TonY - Harness Apache Hadoop for Deep Learning with Compatibility for TensorFlow, PyTorch, MXNet, and Horovod

Introduction to TonY

TonY is a specialized framework designed to execute deep learning tasks directly on Apache Hadoop. It supports popular machine learning libraries, including TensorFlow, PyTorch, MXNet, and Horovod. TonY enables both single-node and distributed training to function efficiently as Hadoop applications. This native integration, paired with its other features, strives to make machine learning tasks both reliable and flexible.

Compatibility

TonY is compatible with Hadoop versions 2.6.0 and above. For those requiring GPU isolation, Hadoop versions 2.10 or higher for Hadoop 2, and 3.1.0 or higher for Hadoop 3 are necessary.

Building TonY

To build TonY, the framework utilizes Gradle. The build process can be initiated using:

./gradlew build

To build without running tests, this command can be used:

./gradlew build -x test

After building, the required jar file will be located in the ./tony-cli/build/libs/ directory.

Usage

TonY offers two main methods for launching deep learning jobs:

Zipped Python Virtual Environment: This method doesn't require setting up Docker support on the Hadoop cluster and avoids dependency on a Docker registry. However, the cluster and the Python environment need the same OS version.
Docker Container: Requires a Docker-supported Hadoop cluster, where a Docker image is prepared with necessary Python dependencies such as TensorFlow or PyTorch.

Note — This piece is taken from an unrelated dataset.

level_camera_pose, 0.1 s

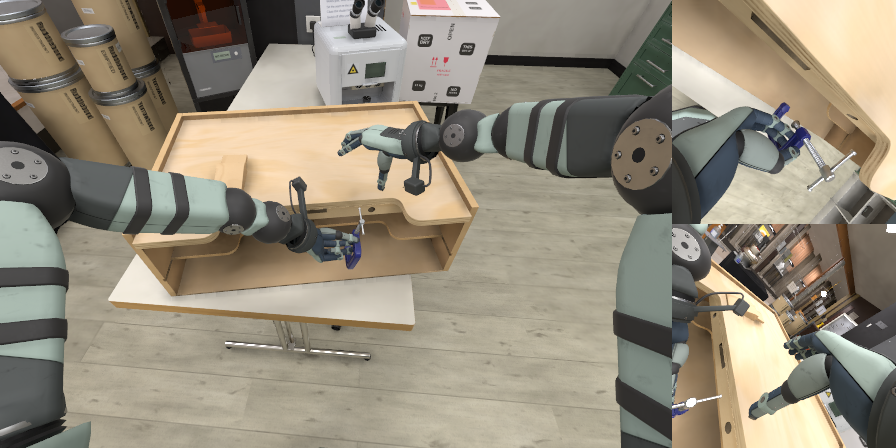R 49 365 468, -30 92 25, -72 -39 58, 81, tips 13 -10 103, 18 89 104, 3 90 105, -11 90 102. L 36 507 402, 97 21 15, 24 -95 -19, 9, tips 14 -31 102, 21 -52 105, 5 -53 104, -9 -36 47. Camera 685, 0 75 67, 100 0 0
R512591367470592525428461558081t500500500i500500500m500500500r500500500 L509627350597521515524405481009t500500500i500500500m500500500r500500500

Zipped Python Virtual Environment

With this setup, you prepare a zipped virtual environment and an XML configuration file (tony.xml). Here's a basic configuration example:

<configuration>
  <property>
    <name>tony.worker.instances</name>
    <value>4</value>
  </property>
  <property>
    <name>tony.worker.memory</name>
    <value>4g</value>
  </property>
  <property>
    <name>tony.worker.gpus</name>
    <value>1</value>
  </property>
  <property>
    <name>tony.ps.memory</name>
    <value>3g</value>
  </property>
</configuration>

Execute the job using the Java command line with components like the path to the Python environment and scripts.

Docker Container

In this configuration, you need a Docker image with necessary dependencies. Configuration involves tony.xml similar to the following:

<configuration>
  <property>
    <name>tony.worker.instances</name>
    <value>4</value>
  </property>
  <property>
    <name>tony.worker.memory</name>
    <value>4g</value>
  </property>
  <property>
    <name>tony.worker.gpus</name>
    <value>1</value>
  </property>
  <property>
    <name>tony.ps.memory</name>
    <value>3g</value>
  </property>
  <property>
    <name>tony.docker.enabled</name>
    <value>true</value>
  </property>
  <property>
    <name>tony.docker.containers.image</name>
    <value>YOUR_DOCKER_IMAGE_NAME</value>
  </property>
</configuration>

TonY Arguments

TonY offers several command-line arguments to manage training jobs, like specifying the script entry point, source directories, Python environments, and more.

TonY Configurations

Configurations for TonY jobs can be set either in an XML file or directly via the command line, with options to override settings.

Examples and Resources

Examples of distributed deep learning tasks with TensorFlow, PyTorch, and other frameworks are available. Additional resources such as presentations and papers provide deeper insights into TonY's capabilities and applications.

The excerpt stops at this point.